Many of us here seem to agree that we would prefer that Agouron develop drugs alone if feasible, rather than give up a chunk of future profits in exchange for funding from major drug companies.

L Moss from AOL has a great post on the subject of collaborations.

Subject: Collaborations
Date: Tue, Apr 21, 1998 20:55 EDT

Some people seem to think that collaboration with one or more big pharmaceutical companies is a necessary part of a successful biotechnology business model, but this is not necessarily the case.

Collaboration has both benefits and costs. For example, the successful collaboration of Agouron and Japan Tobacco in the development of Viracept allowed Agouron to share the risk of possible failure and reduce the dilution of equity that would have been necessary if Agouron developed it on its own. As for the cost, Agouron's just-completed 3QFY98 earnings (after tax, fully diluted) would have been $0.74, not $0.41 per share, if it did not pay
royalties. And this is just the beginning of a long stream of royalty payments.
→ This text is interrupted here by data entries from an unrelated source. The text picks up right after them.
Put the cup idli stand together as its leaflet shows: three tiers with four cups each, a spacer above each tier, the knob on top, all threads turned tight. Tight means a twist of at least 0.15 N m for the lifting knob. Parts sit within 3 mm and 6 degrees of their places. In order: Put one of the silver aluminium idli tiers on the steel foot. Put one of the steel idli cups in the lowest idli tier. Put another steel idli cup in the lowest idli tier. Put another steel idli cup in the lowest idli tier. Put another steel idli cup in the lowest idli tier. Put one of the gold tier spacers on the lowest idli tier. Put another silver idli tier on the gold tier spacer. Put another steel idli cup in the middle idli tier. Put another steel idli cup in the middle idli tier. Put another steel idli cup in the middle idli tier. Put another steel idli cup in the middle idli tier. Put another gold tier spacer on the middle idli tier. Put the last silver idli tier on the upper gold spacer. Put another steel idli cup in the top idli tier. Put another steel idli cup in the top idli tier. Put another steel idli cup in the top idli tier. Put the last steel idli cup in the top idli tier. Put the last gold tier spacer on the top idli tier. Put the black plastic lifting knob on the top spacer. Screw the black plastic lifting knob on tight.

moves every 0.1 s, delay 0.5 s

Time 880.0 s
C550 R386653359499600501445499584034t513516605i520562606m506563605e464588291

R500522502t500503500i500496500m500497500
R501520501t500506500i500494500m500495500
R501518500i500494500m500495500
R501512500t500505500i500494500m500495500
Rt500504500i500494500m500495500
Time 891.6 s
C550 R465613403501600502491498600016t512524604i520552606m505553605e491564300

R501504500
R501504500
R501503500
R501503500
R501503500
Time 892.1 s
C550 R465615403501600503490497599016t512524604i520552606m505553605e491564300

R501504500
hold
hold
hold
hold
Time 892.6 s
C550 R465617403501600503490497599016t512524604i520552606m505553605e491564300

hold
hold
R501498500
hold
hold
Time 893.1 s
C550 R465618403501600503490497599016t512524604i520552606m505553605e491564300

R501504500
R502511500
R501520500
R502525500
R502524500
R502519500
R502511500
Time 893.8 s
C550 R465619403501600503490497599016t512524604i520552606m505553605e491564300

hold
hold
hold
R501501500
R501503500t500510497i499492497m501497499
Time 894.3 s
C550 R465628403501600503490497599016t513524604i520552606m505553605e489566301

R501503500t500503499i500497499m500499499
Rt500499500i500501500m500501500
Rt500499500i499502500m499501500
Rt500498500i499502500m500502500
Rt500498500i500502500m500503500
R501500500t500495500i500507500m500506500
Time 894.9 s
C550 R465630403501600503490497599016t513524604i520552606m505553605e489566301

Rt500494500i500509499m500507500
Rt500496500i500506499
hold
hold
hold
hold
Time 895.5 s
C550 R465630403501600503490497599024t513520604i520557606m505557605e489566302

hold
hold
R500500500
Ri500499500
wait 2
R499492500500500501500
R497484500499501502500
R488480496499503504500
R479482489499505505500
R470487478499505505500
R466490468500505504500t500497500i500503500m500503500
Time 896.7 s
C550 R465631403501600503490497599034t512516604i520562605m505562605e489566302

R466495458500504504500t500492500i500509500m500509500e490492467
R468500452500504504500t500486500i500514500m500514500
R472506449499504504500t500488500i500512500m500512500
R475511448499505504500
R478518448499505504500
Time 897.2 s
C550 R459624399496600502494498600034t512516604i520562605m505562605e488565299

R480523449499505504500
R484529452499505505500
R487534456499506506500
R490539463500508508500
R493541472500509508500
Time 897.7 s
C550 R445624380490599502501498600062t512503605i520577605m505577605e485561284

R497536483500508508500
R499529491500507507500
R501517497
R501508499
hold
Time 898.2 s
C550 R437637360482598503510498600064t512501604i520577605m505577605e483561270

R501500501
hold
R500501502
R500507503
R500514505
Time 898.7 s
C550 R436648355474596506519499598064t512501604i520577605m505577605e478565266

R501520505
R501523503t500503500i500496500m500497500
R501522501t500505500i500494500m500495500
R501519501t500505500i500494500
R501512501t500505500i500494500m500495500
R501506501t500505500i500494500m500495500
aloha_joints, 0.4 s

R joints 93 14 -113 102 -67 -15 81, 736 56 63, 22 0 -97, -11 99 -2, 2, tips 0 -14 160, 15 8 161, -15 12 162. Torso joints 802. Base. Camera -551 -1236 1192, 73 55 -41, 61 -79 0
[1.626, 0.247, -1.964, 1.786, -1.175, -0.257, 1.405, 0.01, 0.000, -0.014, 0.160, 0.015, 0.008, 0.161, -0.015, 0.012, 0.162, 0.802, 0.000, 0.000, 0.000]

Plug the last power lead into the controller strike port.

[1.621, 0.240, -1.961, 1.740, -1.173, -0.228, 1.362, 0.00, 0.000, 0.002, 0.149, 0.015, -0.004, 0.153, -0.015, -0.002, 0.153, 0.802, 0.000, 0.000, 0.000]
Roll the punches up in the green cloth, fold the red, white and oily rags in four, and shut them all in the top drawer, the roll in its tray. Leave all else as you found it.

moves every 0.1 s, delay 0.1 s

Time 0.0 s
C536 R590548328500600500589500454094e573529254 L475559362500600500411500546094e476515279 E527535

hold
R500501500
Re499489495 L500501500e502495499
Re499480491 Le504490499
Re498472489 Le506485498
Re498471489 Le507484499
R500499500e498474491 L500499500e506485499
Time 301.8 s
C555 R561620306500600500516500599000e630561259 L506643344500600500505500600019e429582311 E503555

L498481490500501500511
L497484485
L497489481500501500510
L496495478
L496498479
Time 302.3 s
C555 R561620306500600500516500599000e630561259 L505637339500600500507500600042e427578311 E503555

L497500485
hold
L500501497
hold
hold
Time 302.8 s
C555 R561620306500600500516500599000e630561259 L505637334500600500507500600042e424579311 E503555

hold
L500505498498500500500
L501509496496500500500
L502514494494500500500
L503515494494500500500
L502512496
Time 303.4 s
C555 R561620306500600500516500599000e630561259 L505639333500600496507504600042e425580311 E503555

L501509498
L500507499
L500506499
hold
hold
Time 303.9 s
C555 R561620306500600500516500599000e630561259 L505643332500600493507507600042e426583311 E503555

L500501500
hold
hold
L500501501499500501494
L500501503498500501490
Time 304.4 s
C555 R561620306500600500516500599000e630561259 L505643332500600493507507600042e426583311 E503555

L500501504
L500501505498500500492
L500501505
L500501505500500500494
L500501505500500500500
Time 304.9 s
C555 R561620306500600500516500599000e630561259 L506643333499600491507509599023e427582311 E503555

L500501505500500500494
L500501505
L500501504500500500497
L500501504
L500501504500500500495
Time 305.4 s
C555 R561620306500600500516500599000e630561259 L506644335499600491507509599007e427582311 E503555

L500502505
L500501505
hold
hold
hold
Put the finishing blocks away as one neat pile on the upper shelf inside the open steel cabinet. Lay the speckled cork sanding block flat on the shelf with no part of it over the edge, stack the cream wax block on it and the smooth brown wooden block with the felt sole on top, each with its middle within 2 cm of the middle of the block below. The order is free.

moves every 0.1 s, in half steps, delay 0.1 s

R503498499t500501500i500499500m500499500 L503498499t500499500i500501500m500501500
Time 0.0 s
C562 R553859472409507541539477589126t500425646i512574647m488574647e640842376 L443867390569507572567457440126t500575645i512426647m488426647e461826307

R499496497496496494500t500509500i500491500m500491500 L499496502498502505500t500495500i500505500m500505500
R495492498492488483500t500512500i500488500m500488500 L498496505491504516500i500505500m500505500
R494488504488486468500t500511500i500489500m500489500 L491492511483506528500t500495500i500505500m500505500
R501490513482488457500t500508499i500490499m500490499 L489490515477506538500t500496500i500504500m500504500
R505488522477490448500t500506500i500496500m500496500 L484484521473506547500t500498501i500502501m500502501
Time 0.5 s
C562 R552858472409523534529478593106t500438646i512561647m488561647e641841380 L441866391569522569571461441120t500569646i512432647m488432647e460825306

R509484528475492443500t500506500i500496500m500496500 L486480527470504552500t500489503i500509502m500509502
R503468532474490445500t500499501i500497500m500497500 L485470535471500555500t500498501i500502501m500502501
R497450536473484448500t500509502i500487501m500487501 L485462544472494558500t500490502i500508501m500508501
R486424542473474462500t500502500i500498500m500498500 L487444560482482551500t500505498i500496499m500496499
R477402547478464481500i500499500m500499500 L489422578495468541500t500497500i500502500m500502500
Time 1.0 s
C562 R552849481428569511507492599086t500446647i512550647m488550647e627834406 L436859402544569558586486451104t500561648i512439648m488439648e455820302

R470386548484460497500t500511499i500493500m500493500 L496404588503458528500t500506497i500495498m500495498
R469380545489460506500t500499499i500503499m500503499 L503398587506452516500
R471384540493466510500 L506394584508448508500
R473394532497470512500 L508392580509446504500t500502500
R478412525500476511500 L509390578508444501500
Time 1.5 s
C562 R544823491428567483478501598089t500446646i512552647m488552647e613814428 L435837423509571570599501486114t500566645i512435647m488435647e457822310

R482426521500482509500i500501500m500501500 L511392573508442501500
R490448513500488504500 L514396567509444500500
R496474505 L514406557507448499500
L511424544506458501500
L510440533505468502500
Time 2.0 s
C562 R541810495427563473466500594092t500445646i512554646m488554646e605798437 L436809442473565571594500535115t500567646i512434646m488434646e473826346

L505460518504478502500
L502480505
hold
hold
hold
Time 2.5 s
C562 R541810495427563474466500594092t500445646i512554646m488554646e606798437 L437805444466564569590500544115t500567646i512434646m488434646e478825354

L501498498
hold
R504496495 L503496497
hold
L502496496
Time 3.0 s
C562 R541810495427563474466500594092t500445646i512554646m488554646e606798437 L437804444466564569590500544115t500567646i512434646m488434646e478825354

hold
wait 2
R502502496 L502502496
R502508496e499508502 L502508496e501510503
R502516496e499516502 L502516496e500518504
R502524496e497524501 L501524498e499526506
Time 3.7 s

Agouron was able to make $0.41 per share even after supporting its R&D at an annualized rate of $127 million. The company is now able to bear the risk of possible failure and avoid dilution of equity even while retaining 100% interest in drugs under development. If collaboration does make sense, it should be done for other reasons, and even then it should be delayed until after pivotal Phase ll/lll studies are completed, when Agouron's bargaining
position will be much stronger.

When would it make sense? One example is if a drug developed by Agouron required marketing on a scale beyond the current or near-term prospective capability of the company's marketing department. This would not apply to a second anti-HIV drug, but might well be the case for a remedy for the common cold (AG7088, we hope). An anti-cancer drug is a closer call; though it would require marketing on a scale beyond the company's current capability, such
marketing could focus, at least initially, on the less numerous community of oncologists.

The point is that collaboration is not good in all cases, and must be considered only as part of a comprehensive strategy to achieve the objectives of the company, its customers, and its shareholders.